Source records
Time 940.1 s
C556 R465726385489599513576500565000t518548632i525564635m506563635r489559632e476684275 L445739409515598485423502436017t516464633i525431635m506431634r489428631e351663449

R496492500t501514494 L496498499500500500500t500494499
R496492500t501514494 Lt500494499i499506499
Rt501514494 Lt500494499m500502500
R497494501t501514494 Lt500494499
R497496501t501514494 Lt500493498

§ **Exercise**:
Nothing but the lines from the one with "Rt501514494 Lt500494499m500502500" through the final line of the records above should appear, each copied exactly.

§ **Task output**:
Rt501514494 Lt500494499m500502500
R497494501t501514494 Lt500494499
R497496501t501514494 Lt500493498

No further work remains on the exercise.